Applied Computing raises $20M for a plant-wide oil and gas AI model
A London startup with a Bengaluru engineering hub just raised $20M to build a foundation model that reads an entire refinery in real time. India's refiners should be watching closely.
The News
Applied Computing, a London-based industrial software startup founded in 2023, has raised a $20 million Series A to build what it calls a foundation AI model for oil, gas, refining and petrochemical plants. The round was led by the engineering giant KBR, with participation from Databricks Ventures.
The company's product, Orbital, is designed to model an entire facility rather than a single valve or vessel. It fuses three ingredients that rarely sit together: time series analysis of live sensor feeds, physics-based modelling of the underlying chemistry, and language processing over engineering documentation. The result, the company says, is a system that can predict how a plant will behave, flag anomalies, and simulate operational changes across connected units.
Applied Computing runs its headquarters in London, an engineering hub in Bengaluru, and a newly opened office in Houston. Chief executive and co-founder Callum Adamson framed the opportunity bluntly: "It's an AI problem. It's not a data problem, and it's not an energy problem." The startup says it has already reached double-digit millions in annual recurring revenue within 18 months, selling to large, publicly listed upstream and downstream operators.
Why It Matters
Heavy industry has spent two decades wiring up its plants and then largely ignoring the readings. Applied Computing claims operators currently use less than 8% of the sensor data they collect. That gap is the pitch: a model that turns dormant telemetry into decisions, compressing investigations that once took days or weeks into seconds.
The interesting signal here is who is writing the cheque. KBR is not a venture tourist; it builds and maintains the physical plants this software is meant to watch, and has folded Orbital into its INSITE 3.0 platform. When an incumbent funds a challenger rather than build in-house, it usually means it has concluded the hard part is the model, not the distribution.
Applied Computing is also walking into a crowded room. AspenTech, AVEVA, Cognite and Seeq have all sold industrial analytics for years. The bet is that one foundation model, trained to reason across a whole facility, beats a stack of narrow point tools.
Indian Angle
India is one of the most concentrated bets in the world on exactly the assets Orbital is built for.
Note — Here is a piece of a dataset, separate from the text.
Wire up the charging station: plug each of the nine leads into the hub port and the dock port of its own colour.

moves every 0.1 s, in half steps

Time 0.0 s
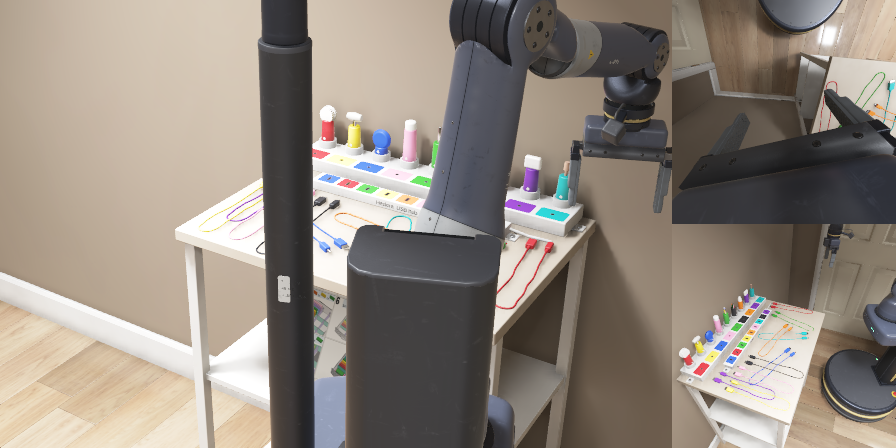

Reliance Industries' Jamnagar complex is the single largest refining site on the planet, and public-sector heavyweights such as Indian Oil, BPCL, HPCL, ONGC and GAIL operate sprawling refining and petrochemical estates that generate precisely the under-used sensor data Applied Computing wants to mine. A tool that squeezes more throughput and fewer unplanned shutdowns out of existing hardware maps directly onto India's refining margins.
The India connection is not hypothetical. Applied Computing already runs its engineering hub in Bengaluru and counts Wipro among its integration partners, which means Indian talent and an Indian IT services major are both wired into the roadmap. For Wipro and its peers, embedding a foundation model into brownfield energy plants is exactly the higher-margin work they have chased as classic outsourcing commoditises.
There is a safety dimension too. As Indian refiners lean on AI to run closer to operational limits, the Petroleum and Explosives Safety Organisation and the sector's own process-safety norms will need a view on model-driven decisions in hazardous facilities. Indian enterprises tend to adopt fastest when a global systems integrator carries the deployment risk, and a KBR-plus-Wipro pairing fits that pattern neatly.
FAQ
How much did Applied Computing raise and who led the round?
The company raised a $20 million Series A led by KBR, with participation from Databricks Ventures. It was founded in 2023 and is headquartered in London with hubs in Bengaluru and Houston.
What does the Orbital model actually do?
Orbital is a foundation model for process plants. It combines live sensor time series, physics-based modelling and language processing over technical documents to predict facility behaviour, flag anomalies and simulate operational changes across an entire site rather than one component.
Who are its main competitors?
Applied Computing competes with established industrial analytics vendors including AspenTech, AVEVA, Cognite and Seeq. Its differentiation is a single whole-plant model versus a collection of narrower point tools.
Why should Indian readers care?
India hosts the world's largest refinery at Jamnagar and vast public-sector petrochemical assets. Software that lifts throughput and cuts downtime targets India's refining economics directly, and the startup already runs a Bengaluru hub and partners with Wipro.